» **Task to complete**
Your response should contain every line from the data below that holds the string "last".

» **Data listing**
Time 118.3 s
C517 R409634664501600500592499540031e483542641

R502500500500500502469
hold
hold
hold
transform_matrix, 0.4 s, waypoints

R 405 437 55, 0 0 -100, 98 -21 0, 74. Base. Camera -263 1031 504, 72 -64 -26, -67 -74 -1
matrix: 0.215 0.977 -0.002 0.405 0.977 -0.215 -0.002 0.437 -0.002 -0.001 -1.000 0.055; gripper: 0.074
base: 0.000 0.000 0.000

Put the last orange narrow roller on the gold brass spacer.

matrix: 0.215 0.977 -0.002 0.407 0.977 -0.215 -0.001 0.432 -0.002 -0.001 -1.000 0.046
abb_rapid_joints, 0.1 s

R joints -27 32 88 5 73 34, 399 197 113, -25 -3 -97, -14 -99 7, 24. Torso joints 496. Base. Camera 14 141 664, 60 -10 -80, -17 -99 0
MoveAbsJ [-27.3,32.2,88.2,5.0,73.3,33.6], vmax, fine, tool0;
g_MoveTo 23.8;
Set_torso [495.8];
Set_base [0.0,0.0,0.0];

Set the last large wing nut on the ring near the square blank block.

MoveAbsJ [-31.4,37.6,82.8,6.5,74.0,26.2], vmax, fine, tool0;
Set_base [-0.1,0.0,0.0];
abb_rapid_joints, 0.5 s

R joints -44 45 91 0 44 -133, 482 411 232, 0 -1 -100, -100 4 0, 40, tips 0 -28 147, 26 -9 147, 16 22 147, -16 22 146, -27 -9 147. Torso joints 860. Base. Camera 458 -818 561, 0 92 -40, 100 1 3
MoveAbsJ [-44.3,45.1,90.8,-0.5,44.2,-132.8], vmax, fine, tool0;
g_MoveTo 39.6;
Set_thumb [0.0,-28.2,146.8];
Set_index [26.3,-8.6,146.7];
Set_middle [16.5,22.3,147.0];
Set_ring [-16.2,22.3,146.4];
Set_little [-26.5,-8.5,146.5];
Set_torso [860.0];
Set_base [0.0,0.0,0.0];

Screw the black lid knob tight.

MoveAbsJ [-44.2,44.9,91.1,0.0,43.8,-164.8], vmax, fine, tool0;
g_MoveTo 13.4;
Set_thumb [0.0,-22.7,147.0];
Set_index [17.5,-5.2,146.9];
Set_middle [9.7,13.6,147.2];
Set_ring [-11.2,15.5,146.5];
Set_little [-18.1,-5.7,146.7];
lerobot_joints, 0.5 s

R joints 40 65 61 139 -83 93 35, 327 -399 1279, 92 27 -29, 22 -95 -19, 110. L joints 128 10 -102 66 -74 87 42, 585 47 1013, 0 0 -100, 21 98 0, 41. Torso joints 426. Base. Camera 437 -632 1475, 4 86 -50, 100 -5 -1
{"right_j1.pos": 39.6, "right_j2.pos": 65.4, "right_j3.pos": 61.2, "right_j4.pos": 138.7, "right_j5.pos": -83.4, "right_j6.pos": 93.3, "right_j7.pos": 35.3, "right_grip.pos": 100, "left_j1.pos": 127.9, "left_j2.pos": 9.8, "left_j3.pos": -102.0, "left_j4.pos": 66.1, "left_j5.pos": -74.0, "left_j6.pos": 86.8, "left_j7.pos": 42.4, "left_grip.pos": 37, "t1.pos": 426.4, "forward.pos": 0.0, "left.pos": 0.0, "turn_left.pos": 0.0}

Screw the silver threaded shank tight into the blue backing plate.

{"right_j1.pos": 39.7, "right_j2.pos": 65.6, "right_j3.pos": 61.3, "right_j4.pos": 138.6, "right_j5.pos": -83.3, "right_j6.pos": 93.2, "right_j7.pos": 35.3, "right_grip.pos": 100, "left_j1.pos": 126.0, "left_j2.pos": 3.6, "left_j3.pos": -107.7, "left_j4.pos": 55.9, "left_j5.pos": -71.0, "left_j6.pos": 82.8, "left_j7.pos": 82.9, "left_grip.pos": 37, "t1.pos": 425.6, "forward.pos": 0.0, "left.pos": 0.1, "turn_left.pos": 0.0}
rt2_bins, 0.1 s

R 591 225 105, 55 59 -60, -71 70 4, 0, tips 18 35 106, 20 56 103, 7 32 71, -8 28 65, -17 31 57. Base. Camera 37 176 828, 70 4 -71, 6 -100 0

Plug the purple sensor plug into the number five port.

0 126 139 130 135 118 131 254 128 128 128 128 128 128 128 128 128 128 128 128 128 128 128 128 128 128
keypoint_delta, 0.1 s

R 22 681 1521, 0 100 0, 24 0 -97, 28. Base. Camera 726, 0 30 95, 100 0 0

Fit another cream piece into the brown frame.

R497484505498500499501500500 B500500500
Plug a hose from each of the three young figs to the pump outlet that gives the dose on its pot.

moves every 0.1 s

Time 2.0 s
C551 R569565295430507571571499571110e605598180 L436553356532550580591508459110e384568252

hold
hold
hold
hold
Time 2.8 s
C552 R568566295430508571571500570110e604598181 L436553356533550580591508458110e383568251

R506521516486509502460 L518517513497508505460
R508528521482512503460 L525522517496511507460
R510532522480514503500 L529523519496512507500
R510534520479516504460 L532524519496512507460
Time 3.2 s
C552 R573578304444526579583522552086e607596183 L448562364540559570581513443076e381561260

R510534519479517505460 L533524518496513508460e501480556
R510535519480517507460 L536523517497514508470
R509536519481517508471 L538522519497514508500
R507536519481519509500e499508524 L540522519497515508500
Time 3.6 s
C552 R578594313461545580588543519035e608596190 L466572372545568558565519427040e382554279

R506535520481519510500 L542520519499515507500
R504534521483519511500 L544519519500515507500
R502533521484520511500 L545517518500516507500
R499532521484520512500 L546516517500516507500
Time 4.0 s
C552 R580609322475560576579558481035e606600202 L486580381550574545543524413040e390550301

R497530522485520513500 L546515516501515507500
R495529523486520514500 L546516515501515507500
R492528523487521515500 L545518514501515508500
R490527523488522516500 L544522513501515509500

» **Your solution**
Put the last orange narrow roller on the gold brass spacer.
Set the last large wing nut on the ring near the square blank block.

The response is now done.